Most importantly, the box was nice and safe. Adam had tried to grab it, but Will had kept it. Later he would take it to a man he knew behind Exeter’s Fleshfold, above a small butcher’s shop, who would sometimes deal in little trinkets. Judging by the box, it must be valuable, although why a splinter of timber in a vial should be, Will didn’t know. He suspected it might be a relic, which was why he had pulled it out, in case it brought him luck, but there was no magical tingling in his fingertips as he handled it, no spark of excitement in his belly or fire in his bowels. It was just an old chip of wood. Probably sold to some gullible trader with more money than sense. Well, with any luck, Will could find another one with a purse bigger than his brains. He wondered fleetingly what the two pieces of parchment had been, but the idle thought was soon lost as he lurched down one alley, then turned into a narrower one.
This wasn’t his way home, but Moll lived down here, and he had some business with her. She’d been all over that man like a cheap tunic, and Will had a sudden urge to know who he was. There was something unpleasantly familiar about the man. When she came home, Will would be waiting for her.

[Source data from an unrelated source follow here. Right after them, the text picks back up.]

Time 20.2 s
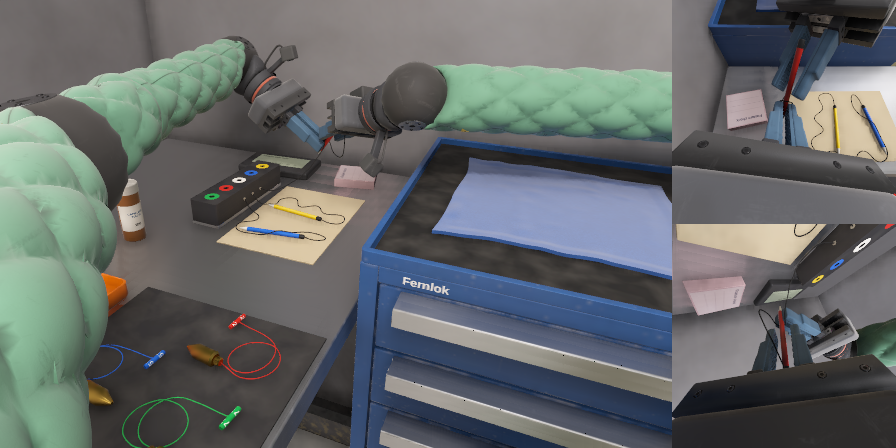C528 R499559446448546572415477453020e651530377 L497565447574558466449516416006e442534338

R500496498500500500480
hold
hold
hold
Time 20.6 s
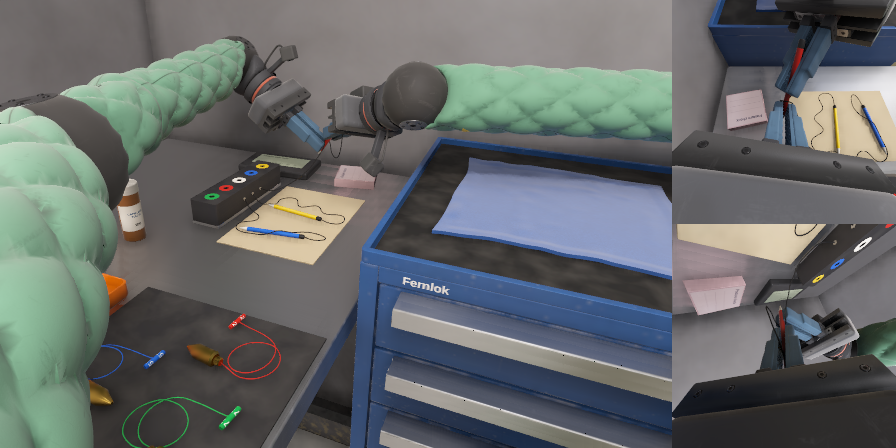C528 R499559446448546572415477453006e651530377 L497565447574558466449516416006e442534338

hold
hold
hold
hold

It was late when the outlaw finally managed to sleep; the body in the alley haunted his thoughts, and as he settled himself he would see again that appalling face, the spilled guts, all that, and his sword befouled with gore and blood. Although he was used to bloodshed-Christ’s bones, he’d been a warrior for too long not to be accustomed to it-yet the murder made him feel tainted, as did his furious attack on the corpse.
Marching through the alleys afterwards, he came to his inn. It was a poor place, this, but it had one attribute: the master and his wife were uninterested in him or anyone else. All they wanted was the money that people brought. They didn’t care what men might have done. It was all the outlaw could have desired.
He gave them a curt nod as he closed the door behind him, and the pair eyed him silently. They were sitting at their fire, a mean thing in the middle of the room impounded within a ring of stones like stray sheep.
‘Are you staying in the rest of the night?’ the old woman demanded.
The outlaw looked at her. She appeared little better than a beggar, and her husband had the appearance of a cur who had just been whipped. ‘Why? Do you wish to follow me about my business?’
‘No, Lord, no!’ the man interrupted hastily. ‘Just…the watchmen will be about, and you could be hurt.’
‘I’ll not be at risk,’ the outlaw said softly, but with menace in his tone. He walked to them quietly, his soft Cordovan leather boots making little sound on the earthen floor, until he was standing before them, his hand resting on his sword hilt. ‘I am not in danger here, am I?’
‘Of course not, master,’ the man said.
The outlaw’s eyes weren’t on him, though, they were on the vixenish features of the man’s wife. She was the sort who’d cut a man’s throat without thinking, the bitch. A man couldn’t trust a woman like her. Any man who had been celibate all his life could see the type: one who would lead her man into danger for the gratification of her own lusts. Women always hankered after money or things. The outlaw had been warned of their wiles while he was a monk.
‘I’ll stay here, then,’ he said softly.
She had set out a palliasse for him on the floor near the fire, but he ignored it and walked out behind the bar. There was a small cellar out there, and he peered about him with satisfaction.
‘What do you want in here?’ she demanded, following him.